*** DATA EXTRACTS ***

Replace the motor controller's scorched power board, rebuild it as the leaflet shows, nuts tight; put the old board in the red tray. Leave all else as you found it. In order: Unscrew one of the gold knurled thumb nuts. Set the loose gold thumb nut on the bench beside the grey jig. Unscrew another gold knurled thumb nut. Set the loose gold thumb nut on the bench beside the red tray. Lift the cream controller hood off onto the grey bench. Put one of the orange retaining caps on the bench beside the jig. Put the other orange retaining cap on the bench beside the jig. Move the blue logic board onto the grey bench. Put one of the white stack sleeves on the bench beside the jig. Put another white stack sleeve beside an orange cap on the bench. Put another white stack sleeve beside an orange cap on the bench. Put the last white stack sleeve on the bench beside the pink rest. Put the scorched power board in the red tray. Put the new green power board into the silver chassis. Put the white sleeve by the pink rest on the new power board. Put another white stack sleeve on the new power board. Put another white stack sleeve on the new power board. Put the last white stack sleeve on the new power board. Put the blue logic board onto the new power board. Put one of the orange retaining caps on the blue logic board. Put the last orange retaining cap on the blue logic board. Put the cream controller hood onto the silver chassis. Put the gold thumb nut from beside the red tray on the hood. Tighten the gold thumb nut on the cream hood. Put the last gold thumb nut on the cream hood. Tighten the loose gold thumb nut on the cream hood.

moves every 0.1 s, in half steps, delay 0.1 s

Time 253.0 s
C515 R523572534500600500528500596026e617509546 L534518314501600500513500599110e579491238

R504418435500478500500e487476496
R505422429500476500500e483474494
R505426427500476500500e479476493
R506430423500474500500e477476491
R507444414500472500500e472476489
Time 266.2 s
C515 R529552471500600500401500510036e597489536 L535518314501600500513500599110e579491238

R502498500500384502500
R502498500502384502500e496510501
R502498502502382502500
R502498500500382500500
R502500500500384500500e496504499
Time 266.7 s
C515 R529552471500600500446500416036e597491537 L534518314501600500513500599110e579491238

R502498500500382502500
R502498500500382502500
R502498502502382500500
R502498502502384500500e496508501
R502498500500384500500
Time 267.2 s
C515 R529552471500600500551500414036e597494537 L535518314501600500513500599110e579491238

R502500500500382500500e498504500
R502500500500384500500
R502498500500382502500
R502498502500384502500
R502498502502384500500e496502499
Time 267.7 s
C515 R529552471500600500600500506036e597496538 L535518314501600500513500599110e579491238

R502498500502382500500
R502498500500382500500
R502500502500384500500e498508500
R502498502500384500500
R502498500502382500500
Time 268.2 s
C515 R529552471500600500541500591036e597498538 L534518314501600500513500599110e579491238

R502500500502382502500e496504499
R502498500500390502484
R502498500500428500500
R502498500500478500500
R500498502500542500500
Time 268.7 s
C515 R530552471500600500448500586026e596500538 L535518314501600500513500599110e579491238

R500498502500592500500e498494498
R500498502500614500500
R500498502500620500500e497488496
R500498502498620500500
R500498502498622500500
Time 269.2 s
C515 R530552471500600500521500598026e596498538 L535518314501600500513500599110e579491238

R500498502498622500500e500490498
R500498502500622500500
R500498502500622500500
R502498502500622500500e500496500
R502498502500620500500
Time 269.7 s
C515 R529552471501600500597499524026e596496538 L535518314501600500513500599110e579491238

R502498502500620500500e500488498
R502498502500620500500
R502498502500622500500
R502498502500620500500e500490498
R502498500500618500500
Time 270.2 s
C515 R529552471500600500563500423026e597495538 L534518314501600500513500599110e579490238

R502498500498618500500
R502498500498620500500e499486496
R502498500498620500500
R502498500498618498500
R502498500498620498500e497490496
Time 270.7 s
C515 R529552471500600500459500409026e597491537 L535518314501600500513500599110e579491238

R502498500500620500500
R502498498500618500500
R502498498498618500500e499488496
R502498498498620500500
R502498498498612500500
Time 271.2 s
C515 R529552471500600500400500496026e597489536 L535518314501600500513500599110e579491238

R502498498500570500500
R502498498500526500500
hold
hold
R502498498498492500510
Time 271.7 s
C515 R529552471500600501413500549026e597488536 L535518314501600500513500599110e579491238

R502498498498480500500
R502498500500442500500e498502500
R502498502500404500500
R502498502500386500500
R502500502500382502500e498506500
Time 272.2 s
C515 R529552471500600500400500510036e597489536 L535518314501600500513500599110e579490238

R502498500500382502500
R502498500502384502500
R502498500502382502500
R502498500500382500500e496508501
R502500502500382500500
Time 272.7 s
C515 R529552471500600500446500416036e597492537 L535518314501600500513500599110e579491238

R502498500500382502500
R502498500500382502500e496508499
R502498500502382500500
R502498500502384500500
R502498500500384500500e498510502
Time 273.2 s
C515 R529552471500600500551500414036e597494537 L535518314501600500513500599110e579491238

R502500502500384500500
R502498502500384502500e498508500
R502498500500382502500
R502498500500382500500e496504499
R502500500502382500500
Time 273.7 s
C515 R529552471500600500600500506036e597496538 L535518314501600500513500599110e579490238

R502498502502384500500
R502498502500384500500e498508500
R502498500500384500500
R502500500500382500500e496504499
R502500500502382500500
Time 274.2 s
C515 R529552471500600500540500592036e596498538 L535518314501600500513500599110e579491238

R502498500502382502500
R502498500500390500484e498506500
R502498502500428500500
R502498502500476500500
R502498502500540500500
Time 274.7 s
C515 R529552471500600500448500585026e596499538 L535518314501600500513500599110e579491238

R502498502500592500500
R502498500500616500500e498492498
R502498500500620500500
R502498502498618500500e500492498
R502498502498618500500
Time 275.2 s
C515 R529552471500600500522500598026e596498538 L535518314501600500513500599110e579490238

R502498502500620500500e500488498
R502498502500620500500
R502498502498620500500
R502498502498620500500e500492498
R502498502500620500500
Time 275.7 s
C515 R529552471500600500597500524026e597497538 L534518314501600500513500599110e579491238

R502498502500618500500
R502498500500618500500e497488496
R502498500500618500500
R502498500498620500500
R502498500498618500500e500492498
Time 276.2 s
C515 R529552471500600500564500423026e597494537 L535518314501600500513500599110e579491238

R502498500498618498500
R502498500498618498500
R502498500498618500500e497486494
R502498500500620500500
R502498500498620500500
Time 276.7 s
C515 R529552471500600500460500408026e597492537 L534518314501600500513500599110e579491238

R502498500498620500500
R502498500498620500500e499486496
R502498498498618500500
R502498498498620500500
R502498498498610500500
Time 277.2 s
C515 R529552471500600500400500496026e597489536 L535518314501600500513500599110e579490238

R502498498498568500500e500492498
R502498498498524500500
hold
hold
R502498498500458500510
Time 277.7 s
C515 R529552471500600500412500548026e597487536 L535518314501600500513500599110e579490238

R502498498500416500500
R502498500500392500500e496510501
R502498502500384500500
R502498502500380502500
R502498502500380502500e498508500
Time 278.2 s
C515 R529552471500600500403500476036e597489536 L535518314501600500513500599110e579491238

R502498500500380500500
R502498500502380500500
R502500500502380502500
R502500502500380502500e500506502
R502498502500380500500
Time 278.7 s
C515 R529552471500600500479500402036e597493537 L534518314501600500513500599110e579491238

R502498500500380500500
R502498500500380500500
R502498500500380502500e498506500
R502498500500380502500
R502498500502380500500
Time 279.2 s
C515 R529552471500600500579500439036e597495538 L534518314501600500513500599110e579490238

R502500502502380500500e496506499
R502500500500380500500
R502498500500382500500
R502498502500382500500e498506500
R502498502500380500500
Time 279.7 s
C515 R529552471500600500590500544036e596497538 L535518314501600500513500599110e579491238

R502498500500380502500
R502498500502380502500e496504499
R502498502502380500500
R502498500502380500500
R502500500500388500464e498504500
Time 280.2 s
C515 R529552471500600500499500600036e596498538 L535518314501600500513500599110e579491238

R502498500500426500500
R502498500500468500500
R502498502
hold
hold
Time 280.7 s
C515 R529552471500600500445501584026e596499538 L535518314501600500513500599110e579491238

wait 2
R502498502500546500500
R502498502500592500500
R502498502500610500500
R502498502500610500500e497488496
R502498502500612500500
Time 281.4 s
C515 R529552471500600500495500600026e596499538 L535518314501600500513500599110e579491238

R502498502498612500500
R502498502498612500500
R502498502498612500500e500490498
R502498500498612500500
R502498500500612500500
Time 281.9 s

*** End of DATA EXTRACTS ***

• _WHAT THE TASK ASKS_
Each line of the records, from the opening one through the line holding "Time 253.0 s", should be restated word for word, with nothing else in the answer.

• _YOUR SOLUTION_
Replace the motor controller's scorched power board, rebuild it as the leaflet shows, nuts tight; put the old board in the red tray. Leave all else as you found it. In order: Unscrew one of the gold knurled thumb nuts. Set the loose gold thumb nut on the bench beside the grey jig. Unscrew another gold knurled thumb nut. Set the loose gold thumb nut on the bench beside the red tray. Lift the cream controller hood off onto the grey bench. Put one of the orange retaining caps on the bench beside the jig. Put the other orange retaining cap on the bench beside the jig. Move the blue logic board onto the grey bench. Put one of the white stack sleeves on the bench beside the jig. Put another white stack sleeve beside an orange cap on the bench. Put another white stack sleeve beside an orange cap on the bench. Put the last white stack sleeve on the bench beside the pink rest. Put the scorched power board in the red tray. Put the new green power board into the silver chassis. Put the white sleeve by the pink rest on the new power board. Put another white stack sleeve on the new power board. Put another white stack sleeve on the new power board. Put the last white stack sleeve on the new power board. Put the blue logic board onto the new power board. Put one of the orange retaining caps on the blue logic board. Put the last orange retaining cap on the blue logic board. Put the cream controller hood onto the silver chassis. Put the gold thumb nut from beside the red tray on the hood. Tighten the gold thumb nut on the cream hood. Put the last gold thumb nut on the cream hood. Tighten the loose gold thumb nut on the cream hood.

moves every 0.1 s, in half steps, delay 0.1 s

Time 253.0 s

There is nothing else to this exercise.